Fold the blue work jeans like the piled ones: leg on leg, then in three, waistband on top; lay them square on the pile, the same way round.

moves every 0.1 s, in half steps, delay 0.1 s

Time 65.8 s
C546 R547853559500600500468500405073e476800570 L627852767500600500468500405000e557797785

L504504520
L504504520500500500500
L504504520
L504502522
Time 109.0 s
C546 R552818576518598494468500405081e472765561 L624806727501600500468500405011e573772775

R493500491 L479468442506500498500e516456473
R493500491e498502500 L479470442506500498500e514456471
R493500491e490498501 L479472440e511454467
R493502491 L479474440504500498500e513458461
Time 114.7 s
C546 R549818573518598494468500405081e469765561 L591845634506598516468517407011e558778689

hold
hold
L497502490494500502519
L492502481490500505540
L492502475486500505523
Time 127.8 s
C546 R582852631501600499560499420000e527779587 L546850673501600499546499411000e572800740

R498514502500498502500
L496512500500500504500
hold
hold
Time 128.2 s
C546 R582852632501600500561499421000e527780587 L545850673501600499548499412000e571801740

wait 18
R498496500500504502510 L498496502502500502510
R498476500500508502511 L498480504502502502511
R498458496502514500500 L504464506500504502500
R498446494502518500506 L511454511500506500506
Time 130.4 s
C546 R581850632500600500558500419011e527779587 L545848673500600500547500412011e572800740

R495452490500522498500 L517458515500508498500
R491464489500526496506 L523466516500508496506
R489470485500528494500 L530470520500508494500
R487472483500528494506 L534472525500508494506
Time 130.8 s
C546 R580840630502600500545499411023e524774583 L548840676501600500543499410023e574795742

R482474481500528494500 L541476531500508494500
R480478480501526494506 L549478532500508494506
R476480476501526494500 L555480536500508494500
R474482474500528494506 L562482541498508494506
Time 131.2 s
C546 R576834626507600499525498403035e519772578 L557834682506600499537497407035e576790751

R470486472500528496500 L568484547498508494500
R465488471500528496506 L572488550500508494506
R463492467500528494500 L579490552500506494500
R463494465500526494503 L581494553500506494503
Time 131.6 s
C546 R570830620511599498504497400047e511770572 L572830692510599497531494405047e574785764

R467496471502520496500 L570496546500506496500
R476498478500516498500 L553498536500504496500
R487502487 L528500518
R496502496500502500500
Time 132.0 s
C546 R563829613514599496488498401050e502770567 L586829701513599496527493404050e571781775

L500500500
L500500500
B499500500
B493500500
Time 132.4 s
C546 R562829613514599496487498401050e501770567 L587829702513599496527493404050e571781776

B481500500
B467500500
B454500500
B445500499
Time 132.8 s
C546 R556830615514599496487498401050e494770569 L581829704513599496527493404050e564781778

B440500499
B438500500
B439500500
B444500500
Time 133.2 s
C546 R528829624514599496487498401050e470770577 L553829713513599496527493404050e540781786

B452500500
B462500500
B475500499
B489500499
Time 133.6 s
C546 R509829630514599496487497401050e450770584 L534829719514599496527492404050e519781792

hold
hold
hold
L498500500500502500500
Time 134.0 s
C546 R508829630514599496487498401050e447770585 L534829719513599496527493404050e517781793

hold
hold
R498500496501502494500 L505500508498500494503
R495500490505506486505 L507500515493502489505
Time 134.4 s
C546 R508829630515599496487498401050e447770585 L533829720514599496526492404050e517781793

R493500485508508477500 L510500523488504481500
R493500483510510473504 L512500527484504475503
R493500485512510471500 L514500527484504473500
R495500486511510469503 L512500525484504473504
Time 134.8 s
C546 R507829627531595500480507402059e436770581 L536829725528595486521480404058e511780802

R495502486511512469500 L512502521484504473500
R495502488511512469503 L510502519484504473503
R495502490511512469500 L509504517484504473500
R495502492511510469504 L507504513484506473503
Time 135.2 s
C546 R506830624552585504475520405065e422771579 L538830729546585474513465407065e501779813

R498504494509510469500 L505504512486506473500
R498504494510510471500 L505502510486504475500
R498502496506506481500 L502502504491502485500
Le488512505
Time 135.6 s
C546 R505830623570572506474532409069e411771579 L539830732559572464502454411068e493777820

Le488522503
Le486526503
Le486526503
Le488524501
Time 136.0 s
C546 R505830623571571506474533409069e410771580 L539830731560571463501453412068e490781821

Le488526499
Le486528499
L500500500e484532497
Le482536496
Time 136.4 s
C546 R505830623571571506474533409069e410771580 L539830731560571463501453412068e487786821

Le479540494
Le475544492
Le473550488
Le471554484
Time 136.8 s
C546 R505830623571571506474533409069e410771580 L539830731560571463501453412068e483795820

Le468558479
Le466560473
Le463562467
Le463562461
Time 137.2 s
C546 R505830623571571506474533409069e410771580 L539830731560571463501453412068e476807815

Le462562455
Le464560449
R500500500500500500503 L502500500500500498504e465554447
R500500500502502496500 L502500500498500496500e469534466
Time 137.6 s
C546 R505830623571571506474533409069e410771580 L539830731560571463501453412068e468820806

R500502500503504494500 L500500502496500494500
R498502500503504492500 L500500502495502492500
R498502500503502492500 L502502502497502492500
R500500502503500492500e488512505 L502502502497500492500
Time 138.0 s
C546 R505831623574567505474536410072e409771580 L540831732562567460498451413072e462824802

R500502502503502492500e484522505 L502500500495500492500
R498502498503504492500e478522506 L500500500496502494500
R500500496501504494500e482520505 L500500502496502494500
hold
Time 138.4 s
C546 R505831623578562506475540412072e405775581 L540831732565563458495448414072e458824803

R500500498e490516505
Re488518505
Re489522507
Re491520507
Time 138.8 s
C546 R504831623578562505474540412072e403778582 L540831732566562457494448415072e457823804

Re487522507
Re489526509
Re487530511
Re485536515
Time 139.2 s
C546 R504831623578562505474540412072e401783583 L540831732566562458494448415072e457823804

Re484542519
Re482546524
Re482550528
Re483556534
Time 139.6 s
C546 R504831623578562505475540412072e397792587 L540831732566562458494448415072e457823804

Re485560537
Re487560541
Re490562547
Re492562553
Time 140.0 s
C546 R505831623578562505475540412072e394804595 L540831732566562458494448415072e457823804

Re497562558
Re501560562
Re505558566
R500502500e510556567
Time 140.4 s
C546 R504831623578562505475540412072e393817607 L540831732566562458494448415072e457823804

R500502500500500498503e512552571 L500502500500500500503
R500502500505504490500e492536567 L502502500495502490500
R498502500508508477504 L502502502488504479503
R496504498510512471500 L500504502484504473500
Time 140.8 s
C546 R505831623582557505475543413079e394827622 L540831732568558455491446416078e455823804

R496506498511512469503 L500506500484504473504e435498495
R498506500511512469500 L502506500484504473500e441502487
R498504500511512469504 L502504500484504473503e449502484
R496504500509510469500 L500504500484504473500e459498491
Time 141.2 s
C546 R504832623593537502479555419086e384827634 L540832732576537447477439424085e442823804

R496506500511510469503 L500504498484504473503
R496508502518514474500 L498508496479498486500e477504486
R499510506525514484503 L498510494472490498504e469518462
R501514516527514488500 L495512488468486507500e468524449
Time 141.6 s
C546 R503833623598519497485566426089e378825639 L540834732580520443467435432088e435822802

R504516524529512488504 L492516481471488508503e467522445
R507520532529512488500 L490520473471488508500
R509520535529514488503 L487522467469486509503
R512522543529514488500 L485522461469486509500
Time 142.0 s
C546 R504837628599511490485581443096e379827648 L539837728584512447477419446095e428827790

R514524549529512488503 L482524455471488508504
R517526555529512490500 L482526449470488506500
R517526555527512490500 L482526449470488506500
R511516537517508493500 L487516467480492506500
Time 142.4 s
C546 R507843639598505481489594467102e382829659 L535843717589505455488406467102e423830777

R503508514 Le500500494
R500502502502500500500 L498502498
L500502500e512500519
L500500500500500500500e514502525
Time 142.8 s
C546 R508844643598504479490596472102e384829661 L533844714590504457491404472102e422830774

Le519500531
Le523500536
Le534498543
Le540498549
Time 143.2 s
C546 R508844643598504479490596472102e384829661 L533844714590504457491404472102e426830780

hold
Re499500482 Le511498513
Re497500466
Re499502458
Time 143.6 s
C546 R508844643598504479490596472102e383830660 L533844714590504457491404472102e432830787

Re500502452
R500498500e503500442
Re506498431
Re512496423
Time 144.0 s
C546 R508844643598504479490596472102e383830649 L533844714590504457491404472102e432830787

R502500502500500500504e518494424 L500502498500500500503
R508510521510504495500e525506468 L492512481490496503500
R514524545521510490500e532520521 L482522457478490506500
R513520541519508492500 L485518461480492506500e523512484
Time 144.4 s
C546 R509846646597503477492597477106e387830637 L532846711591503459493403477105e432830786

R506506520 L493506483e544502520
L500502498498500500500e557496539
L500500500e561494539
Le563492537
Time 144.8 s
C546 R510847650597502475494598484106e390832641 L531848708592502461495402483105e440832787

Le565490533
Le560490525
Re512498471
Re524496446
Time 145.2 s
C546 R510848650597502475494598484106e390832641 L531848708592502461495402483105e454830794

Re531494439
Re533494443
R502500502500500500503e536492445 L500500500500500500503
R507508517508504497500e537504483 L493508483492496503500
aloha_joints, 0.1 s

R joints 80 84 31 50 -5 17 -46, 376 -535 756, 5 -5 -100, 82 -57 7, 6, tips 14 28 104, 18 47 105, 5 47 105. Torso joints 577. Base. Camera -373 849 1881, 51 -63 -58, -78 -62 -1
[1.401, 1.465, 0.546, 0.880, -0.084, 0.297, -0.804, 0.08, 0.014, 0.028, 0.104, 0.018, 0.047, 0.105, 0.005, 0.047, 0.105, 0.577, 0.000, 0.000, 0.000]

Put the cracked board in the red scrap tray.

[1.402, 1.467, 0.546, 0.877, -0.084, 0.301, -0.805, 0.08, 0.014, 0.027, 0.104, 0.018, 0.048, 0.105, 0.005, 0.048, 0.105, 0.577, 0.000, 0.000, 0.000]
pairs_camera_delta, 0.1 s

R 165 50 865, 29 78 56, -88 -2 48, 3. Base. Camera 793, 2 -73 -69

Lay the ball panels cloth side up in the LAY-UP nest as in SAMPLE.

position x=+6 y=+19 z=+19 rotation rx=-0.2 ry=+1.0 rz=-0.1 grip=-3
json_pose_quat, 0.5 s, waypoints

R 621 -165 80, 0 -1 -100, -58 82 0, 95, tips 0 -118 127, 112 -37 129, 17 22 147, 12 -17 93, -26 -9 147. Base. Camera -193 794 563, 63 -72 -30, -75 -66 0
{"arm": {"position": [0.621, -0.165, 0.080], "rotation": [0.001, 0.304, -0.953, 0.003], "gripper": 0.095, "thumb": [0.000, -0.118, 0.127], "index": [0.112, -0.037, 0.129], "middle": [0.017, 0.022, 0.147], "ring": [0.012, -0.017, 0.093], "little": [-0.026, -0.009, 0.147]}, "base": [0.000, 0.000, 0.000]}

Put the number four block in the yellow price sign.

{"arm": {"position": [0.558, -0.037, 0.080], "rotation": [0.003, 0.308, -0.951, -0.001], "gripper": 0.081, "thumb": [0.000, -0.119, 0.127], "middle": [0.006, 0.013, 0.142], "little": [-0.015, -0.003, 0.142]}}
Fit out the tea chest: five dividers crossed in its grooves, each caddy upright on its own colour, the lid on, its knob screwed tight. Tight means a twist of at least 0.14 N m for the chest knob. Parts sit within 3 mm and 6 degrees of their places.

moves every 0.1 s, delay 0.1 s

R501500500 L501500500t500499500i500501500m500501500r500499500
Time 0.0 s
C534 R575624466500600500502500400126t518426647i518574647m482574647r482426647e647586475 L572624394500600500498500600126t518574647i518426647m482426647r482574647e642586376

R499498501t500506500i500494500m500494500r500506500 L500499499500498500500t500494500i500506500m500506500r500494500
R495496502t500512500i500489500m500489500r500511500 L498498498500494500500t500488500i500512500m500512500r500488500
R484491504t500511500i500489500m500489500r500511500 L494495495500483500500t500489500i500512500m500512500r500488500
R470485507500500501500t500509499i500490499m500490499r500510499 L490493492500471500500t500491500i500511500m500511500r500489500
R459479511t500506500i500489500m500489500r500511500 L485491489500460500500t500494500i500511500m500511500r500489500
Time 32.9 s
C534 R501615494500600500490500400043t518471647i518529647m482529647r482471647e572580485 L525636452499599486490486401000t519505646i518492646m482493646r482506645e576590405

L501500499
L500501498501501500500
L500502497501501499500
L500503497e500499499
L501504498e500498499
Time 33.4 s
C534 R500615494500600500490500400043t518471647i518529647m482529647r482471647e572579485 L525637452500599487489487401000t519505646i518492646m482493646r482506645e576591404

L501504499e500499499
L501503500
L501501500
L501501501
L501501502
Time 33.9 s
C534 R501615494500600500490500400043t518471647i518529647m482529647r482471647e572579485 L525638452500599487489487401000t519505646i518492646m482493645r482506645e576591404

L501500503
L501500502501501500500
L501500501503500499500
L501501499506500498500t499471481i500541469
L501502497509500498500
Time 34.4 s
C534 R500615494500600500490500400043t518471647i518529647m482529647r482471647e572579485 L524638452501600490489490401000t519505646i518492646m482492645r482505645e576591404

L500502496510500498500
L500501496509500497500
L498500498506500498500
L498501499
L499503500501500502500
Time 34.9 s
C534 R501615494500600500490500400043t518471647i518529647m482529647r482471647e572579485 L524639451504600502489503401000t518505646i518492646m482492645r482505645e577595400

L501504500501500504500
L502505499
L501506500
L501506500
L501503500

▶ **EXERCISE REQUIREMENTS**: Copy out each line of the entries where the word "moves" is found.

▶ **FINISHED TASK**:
moves every 0.1 s, in half steps, delay 0.1 s
moves every 0.1 s, delay 0.1 s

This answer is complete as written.